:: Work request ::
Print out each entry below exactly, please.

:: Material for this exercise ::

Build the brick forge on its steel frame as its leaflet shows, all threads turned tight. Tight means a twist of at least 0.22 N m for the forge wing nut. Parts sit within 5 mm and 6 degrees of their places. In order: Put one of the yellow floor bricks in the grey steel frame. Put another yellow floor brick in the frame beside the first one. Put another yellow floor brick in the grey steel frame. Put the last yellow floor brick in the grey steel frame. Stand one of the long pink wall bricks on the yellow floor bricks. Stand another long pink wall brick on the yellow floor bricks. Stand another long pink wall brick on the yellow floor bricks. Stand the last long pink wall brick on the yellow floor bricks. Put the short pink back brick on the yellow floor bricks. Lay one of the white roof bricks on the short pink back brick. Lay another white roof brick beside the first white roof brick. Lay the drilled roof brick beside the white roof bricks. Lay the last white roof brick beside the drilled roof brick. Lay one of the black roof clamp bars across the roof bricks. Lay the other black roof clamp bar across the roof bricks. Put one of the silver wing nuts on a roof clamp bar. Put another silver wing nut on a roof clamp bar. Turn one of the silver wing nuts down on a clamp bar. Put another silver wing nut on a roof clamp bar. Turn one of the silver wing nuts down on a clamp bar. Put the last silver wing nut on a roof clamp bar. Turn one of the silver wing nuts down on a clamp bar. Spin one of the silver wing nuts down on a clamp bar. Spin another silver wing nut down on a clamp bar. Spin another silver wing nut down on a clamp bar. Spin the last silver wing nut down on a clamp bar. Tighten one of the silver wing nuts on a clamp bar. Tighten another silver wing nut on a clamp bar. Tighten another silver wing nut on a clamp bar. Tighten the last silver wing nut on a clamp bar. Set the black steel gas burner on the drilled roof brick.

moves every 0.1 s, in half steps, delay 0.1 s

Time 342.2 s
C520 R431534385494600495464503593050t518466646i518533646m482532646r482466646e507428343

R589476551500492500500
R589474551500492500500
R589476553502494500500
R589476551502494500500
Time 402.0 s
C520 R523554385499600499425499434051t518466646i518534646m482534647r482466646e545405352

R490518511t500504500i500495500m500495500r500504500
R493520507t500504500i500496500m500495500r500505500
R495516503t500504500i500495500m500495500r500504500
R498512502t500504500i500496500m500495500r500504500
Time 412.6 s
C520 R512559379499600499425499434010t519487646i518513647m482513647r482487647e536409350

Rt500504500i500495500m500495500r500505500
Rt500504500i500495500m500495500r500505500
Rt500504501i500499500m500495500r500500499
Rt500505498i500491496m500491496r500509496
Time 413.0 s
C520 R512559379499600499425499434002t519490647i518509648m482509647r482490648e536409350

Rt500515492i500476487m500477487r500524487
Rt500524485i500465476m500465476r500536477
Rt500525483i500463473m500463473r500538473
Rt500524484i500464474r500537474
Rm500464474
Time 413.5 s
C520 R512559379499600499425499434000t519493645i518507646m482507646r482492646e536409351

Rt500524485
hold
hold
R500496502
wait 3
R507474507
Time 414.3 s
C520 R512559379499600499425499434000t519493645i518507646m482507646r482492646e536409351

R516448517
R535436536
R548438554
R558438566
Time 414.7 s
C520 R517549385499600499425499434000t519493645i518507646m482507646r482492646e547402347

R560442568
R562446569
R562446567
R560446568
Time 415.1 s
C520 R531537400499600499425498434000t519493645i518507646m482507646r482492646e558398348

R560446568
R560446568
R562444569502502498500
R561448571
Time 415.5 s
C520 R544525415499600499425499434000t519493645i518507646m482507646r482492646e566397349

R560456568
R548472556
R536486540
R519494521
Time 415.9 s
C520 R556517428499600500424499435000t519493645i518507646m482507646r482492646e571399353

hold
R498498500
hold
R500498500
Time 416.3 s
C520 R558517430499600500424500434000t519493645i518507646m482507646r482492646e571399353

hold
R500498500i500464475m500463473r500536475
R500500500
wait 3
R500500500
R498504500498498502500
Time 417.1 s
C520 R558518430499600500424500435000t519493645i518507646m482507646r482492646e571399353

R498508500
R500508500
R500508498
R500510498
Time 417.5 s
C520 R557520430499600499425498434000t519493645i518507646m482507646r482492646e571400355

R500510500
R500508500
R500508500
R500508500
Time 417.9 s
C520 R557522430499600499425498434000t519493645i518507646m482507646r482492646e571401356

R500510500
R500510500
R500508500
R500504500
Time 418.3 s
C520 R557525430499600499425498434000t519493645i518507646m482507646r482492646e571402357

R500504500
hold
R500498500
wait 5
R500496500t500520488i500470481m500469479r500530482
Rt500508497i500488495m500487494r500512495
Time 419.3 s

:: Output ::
Build the brick forge on its steel frame as its leaflet shows, all threads turned tight. Tight means a twist of at least 0.22 N m for the forge wing nut. Parts sit within 5 mm and 6 degrees of their places. In order: Put one of the yellow floor bricks in the grey steel frame. Put another yellow floor brick in the frame beside the first one. Put another yellow floor brick in the grey steel frame. Put the last yellow floor brick in the grey steel frame. Stand one of the long pink wall bricks on the yellow floor bricks. Stand another long pink wall brick on the yellow floor bricks. Stand another long pink wall brick on the yellow floor bricks. Stand the last long pink wall brick on the yellow floor bricks. Put the short pink back brick on the yellow floor bricks. Lay one of the white roof bricks on the short pink back brick. Lay another white roof brick beside the first white roof brick. Lay the drilled roof brick beside the white roof bricks. Lay the last white roof brick beside the drilled roof brick. Lay one of the black roof clamp bars across the roof bricks. Lay the other black roof clamp bar across the roof bricks. Put one of the silver wing nuts on a roof clamp bar. Put another silver wing nut on a roof clamp bar. Turn one of the silver wing nuts down on a clamp bar. Put another silver wing nut on a roof clamp bar. Turn one of the silver wing nuts down on a clamp bar. Put the last silver wing nut on a roof clamp bar. Turn one of the silver wing nuts down on a clamp bar. Spin one of the silver wing nuts down on a clamp bar. Spin another silver wing nut down on a clamp bar. Spin another silver wing nut down on a clamp bar. Spin the last silver wing nut down on a clamp bar. Tighten one of the silver wing nuts on a clamp bar. Tighten another silver wing nut on a clamp bar. Tighten another silver wing nut on a clamp bar. Tighten the last silver wing nut on a clamp bar. Set the black steel gas burner on the drilled roof brick.

moves every 0.1 s, in half steps, delay 0.1 s

Time 342.2 s
C520 R431534385494600495464503593050t518466646i518533646m482532646r482466646e507428343

R589476551500492500500
R589474551500492500500
R589476553502494500500
R589476551502494500500
Time 402.0 s
C520 R523554385499600499425499434051t518466646i518534646m482534647r482466646e545405352

R490518511t500504500i500495500m500495500r500504500
R493520507t500504500i500496500m500495500r500505500
R495516503t500504500i500495500m500495500r500504500
R498512502t500504500i500496500m500495500r500504500
Time 412.6 s
C520 R512559379499600499425499434010t519487646i518513647m482513647r482487647e536409350

Rt500504500i500495500m500495500r500505500
Rt500504500i500495500m500495500r500505500
Rt500504501i500499500m500495500r500500499
Rt500505498i500491496m500491496r500509496
Time 413.0 s
C520 R512559379499600499425499434002t519490647i518509648m482509647r482490648e536409350

Rt500515492i500476487m500477487r500524487
Rt500524485i500465476m500465476r500536477
Rt500525483i500463473m500463473r500538473
Rt500524484i500464474r500537474
Rm500464474
Time 413.5 s
C520 R512559379499600499425499434000t519493645i518507646m482507646r482492646e536409351

Rt500524485
hold
hold
R500496502
wait 3
R507474507
Time 414.3 s
C520 R512559379499600499425499434000t519493645i518507646m482507646r482492646e536409351

R516448517
R535436536
R548438554
R558438566
Time 414.7 s
C520 R517549385499600499425499434000t519493645i518507646m482507646r482492646e547402347

R560442568
R562446569
R562446567
R560446568
Time 415.1 s
C520 R531537400499600499425498434000t519493645i518507646m482507646r482492646e558398348

R560446568
R560446568
R562444569502502498500
R561448571
Time 415.5 s
C520 R544525415499600499425499434000t519493645i518507646m482507646r482492646e566397349

R560456568
R548472556
R536486540
R519494521
Time 415.9 s
C520 R556517428499600500424499435000t519493645i518507646m482507646r482492646e571399353

hold
R498498500
hold
R500498500
Time 416.3 s
C520 R558517430499600500424500434000t519493645i518507646m482507646r482492646e571399353

hold
R500498500i500464475m500463473r500536475
R500500500
wait 3
R500500500
R498504500498498502500
Time 417.1 s
C520 R558518430499600500424500435000t519493645i518507646m482507646r482492646e571399353

R498508500
R500508500
R500508498
R500510498
Time 417.5 s
C520 R557520430499600499425498434000t519493645i518507646m482507646r482492646e571400355

R500510500
R500508500
R500508500
R500508500
Time 417.9 s
C520 R557522430499600499425498434000t519493645i518507646m482507646r482492646e571401356

R500510500
R500510500
R500508500
R500504500
Time 418.3 s
C520 R557525430499600499425498434000t519493645i518507646m482507646r482492646e571402357

R500504500
hold
R500498500
wait 5
R500496500t500520488i500470481m500469479r500530482
Rt500508497i500488495m500487494r500512495
Time 419.3 s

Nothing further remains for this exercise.